There are two general classes of insects that can become pests in your vegetable garden. These are known by the way they do their work.

The Gnawers

  

One kind gnaws at the plant really taking pieces of it into its system. This kind of insect has a mouth fitted to do this work. Biting insects do their work, and then go hide. That makes them much more difficult to deal with. Grasshoppers and caterpillars are his kind of vegetable pest.

The Suckers

The other kind sucks the juices from a plant. This, in some ways, is the worst sort. Plant lice belong here, as do mosquitoes, which prey on us. All the scale insects fasten themselves on plants, and suck out the life out of the plants. As sucking insects they have to cling close to a plant for food you are pretty sure to find them.

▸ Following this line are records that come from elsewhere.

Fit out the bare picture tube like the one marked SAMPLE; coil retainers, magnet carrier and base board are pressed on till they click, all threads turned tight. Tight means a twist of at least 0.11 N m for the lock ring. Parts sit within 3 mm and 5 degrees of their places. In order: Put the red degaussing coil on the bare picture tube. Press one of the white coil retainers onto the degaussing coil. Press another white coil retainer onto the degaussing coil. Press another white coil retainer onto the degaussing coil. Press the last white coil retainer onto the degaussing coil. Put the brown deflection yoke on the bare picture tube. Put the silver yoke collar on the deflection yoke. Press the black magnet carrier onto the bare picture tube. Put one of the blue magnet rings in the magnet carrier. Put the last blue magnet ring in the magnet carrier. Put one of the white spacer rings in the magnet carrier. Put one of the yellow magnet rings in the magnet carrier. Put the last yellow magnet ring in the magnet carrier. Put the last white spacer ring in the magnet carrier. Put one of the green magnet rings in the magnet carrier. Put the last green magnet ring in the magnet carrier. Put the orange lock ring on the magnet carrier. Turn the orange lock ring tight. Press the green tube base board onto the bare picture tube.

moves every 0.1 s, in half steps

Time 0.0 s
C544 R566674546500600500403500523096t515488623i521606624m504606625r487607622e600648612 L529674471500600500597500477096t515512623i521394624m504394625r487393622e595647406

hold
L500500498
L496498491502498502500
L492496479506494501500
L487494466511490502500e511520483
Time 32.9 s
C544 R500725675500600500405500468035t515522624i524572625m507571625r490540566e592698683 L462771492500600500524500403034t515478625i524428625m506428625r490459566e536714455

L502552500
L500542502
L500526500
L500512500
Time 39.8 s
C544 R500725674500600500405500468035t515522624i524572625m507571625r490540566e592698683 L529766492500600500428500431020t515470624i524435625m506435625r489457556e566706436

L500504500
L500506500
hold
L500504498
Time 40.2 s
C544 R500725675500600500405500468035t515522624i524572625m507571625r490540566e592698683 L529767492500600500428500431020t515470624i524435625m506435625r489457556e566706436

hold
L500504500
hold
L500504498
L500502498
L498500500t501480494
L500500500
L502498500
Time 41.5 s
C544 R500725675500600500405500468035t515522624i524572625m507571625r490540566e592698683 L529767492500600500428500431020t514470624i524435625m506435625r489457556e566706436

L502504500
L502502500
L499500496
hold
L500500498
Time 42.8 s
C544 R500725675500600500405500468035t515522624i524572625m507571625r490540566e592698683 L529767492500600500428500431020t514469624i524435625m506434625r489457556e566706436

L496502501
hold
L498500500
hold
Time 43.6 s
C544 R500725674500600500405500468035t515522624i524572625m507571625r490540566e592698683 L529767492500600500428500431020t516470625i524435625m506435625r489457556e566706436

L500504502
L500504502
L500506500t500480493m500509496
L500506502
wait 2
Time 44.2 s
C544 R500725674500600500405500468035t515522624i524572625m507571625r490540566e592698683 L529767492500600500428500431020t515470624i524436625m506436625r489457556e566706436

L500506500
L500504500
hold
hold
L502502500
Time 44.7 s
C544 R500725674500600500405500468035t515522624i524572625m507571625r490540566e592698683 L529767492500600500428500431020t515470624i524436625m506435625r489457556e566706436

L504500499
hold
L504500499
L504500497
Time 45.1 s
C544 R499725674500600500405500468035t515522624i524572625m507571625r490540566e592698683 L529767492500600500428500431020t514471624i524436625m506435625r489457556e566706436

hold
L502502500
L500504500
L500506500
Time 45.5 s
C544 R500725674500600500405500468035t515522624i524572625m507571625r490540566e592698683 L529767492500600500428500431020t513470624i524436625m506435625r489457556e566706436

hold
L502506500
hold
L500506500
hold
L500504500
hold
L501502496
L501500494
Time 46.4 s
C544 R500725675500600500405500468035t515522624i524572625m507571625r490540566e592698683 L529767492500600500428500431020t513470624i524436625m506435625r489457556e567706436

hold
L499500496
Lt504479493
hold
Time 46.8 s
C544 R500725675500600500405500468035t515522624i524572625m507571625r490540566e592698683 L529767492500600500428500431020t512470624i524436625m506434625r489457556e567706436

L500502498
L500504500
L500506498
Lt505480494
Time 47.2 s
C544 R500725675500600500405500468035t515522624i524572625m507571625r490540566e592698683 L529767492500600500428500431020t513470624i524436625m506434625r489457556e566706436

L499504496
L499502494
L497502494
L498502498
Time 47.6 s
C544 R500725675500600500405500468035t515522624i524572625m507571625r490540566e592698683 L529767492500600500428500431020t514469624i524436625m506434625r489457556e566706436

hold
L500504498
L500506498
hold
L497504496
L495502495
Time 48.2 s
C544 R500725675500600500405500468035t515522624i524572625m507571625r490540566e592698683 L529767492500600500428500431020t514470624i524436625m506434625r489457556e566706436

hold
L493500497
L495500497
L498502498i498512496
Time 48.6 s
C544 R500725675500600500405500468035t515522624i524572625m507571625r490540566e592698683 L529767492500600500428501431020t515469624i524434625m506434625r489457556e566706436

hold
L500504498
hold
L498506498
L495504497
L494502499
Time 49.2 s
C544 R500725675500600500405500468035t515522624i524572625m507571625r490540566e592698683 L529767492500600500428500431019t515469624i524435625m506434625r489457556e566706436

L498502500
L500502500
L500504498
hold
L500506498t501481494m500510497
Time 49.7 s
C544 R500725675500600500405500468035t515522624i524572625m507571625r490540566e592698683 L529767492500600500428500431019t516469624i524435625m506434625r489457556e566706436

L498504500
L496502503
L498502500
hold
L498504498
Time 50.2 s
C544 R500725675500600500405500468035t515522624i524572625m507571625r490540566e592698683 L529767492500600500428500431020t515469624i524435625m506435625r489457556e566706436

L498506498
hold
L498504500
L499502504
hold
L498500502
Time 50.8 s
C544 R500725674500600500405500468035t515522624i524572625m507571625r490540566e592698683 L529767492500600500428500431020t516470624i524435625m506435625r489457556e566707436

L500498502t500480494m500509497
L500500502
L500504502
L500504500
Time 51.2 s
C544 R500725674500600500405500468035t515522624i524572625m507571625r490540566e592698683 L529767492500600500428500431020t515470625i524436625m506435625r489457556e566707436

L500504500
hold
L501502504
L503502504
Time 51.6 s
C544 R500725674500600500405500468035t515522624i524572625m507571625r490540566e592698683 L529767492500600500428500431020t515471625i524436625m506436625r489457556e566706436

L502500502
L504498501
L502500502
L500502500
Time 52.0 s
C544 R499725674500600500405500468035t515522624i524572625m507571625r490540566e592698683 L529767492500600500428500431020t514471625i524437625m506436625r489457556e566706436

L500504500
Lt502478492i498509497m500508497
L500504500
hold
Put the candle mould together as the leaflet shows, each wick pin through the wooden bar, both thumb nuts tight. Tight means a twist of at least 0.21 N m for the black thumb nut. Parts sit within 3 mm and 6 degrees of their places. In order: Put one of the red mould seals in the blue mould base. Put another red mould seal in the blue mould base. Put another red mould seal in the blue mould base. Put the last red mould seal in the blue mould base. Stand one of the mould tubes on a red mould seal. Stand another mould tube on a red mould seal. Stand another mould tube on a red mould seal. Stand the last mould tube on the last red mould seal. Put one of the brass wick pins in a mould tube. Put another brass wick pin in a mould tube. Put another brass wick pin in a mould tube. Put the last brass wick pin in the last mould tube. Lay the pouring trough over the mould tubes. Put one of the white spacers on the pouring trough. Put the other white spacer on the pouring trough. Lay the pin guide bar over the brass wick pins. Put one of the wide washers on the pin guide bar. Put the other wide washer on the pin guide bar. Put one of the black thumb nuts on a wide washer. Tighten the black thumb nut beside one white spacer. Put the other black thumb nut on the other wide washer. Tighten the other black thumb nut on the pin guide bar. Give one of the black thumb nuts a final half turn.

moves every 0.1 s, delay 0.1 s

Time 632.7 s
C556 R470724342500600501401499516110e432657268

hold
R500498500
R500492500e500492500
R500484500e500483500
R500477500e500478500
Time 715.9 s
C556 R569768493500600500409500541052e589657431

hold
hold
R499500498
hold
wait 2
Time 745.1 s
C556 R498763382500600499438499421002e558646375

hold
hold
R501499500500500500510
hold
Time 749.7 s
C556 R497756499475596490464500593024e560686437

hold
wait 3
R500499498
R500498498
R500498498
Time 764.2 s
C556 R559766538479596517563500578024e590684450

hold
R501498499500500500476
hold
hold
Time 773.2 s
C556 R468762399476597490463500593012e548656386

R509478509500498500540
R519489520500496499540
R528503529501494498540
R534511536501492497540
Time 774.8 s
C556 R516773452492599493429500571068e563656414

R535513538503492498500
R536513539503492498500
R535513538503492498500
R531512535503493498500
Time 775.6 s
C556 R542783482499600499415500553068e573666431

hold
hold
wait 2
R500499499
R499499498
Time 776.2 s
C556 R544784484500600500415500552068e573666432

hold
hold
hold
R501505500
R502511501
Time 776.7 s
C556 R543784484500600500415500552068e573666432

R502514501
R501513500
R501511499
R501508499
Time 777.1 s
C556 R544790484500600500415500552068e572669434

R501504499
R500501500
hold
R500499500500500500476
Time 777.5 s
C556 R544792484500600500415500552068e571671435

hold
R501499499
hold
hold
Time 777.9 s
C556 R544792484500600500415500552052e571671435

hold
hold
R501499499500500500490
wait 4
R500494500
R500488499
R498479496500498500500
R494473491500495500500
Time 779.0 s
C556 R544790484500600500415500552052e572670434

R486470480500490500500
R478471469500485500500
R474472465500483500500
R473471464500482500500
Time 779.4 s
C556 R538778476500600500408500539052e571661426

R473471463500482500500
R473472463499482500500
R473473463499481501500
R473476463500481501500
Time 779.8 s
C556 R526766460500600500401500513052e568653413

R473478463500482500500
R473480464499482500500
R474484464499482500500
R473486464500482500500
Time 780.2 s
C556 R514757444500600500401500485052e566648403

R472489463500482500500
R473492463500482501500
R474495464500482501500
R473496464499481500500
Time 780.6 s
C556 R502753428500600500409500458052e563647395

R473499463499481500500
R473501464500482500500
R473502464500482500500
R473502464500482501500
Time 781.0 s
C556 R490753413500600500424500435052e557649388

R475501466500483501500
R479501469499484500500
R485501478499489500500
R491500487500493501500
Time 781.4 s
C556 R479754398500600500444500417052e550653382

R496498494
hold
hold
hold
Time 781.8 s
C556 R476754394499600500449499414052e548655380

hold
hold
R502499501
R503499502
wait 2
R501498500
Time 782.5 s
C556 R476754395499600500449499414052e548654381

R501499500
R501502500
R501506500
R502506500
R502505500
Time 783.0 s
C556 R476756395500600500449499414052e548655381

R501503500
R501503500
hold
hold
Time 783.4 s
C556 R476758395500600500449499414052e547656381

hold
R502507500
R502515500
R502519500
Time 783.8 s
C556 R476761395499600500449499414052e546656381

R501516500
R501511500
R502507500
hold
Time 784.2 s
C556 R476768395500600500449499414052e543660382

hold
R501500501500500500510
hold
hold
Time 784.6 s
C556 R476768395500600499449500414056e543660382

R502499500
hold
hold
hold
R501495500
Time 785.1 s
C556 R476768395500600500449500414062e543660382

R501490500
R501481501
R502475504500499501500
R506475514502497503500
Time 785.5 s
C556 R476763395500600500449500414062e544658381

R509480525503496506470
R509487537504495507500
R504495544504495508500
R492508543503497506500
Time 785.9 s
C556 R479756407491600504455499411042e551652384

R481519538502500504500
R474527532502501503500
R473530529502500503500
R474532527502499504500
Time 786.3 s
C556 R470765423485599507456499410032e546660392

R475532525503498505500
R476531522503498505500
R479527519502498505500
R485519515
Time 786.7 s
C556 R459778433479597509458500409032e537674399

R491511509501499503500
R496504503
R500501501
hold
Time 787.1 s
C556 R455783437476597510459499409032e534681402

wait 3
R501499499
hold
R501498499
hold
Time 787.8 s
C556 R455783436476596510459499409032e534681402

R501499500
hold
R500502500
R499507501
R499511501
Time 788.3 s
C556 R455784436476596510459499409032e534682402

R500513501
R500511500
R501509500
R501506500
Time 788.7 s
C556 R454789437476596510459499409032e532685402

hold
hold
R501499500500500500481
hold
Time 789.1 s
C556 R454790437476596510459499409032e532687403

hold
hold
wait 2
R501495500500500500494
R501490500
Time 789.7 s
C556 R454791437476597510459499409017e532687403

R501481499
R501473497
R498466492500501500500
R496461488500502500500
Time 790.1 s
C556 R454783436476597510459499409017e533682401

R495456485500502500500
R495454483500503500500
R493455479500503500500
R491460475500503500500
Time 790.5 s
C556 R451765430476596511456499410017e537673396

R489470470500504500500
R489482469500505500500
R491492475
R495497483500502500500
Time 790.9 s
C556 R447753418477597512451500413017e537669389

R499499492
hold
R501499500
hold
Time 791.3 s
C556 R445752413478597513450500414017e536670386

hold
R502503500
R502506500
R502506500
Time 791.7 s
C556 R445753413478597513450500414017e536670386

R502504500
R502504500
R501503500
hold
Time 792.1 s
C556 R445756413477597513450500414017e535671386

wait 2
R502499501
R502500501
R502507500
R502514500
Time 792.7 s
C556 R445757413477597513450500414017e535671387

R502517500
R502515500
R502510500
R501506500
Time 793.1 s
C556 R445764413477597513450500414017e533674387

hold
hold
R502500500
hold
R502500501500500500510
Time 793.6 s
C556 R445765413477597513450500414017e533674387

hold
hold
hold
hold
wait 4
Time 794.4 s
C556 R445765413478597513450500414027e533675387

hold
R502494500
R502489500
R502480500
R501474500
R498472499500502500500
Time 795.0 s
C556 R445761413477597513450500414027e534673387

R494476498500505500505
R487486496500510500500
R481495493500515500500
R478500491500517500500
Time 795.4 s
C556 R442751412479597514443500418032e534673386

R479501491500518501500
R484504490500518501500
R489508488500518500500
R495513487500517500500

The Most Common of Garden Vegetable Pests

Plant lice are common in vegetable gardens. Those we see are often green in color but they may be red, yellow or brown. Lice are easy enough to find since they are always clinging to their host.

The striped beetle, attacks young melons and squash leaves. It eats the leaf by riddling out holes in it. This beetle, as its name implies, is striped. The back is black with yellow stripes running lengthwise. 

Slugs are garden pests. The slug will devour almost any garden plant, flowers and vegetables. They lay lots of eggs in old rubbish heaps. Can you see the benefit of cleaning up rubbish? Slugs do more harm in the garden than almost any other single insect pest.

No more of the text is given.